Astro Co. sold 19,200 units of its only product and incurred a $43,072 loss (ignoring taxes) for the current year as shown here. During a planning session for year 2018s activities, the production manager notes that variable costs can be reduced 50% by installing a machine that automates several operations. To obtain these savings, the company must increase its annual fixed costs by $142,000. The maximum output capacity of the company is 40,000 units per year.

ASTRO COMPANY Contribution Margin Income Statement For Year Ended December 31, 2017
Sales $ 704,640
Variable costs 563,712
Contribution margin 140,928
Fixed costs 184,000
Net loss $ (43,072 )

1. Compute the break-even point in dollar sales for year 2017

2. Compute the predicted break-even point in dollar sales for year 2018 assuming the machine is installed and there is no change in the unit selling price.

3. Prepare a forecasted contribution margin income statement for 2018 that shows the expected results with the machine installed.

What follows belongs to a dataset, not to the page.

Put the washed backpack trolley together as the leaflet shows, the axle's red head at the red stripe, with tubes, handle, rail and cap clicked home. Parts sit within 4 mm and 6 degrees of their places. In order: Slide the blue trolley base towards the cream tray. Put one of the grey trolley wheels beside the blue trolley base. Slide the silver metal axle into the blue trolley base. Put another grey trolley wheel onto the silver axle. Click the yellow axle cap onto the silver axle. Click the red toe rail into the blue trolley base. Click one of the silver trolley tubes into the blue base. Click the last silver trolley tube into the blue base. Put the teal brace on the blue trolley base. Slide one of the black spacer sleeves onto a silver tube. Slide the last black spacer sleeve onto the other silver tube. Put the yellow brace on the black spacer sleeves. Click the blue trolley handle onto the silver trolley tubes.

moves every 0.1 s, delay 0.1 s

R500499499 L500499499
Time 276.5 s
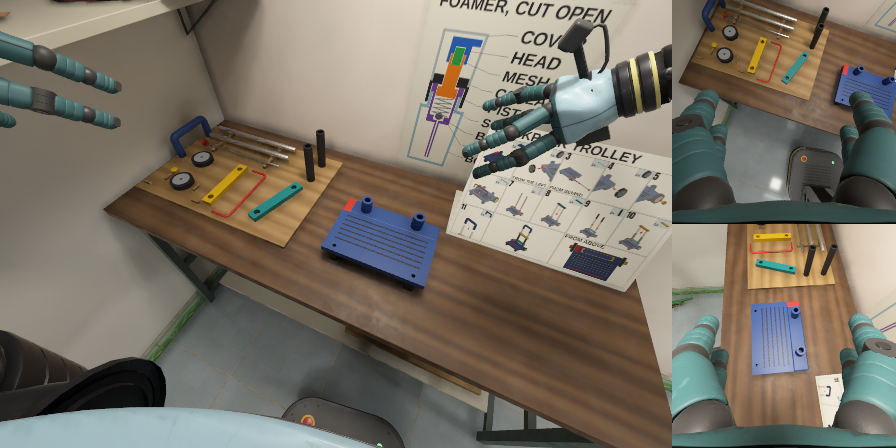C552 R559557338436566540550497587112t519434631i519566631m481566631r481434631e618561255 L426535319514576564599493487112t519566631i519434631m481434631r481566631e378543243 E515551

Assume that the unit selling price and the number of units sold will not change, and no income taxes will be due.

4. Compute the sales level required in both dollars and units to earn $120,000 of target pretax income in 2018 with the machine installed and no change in unit sales price.

5. Prepare a forecasted contribution margin income statement that shows the results at the sales level computed in part 4. Assume no income taxes will be due.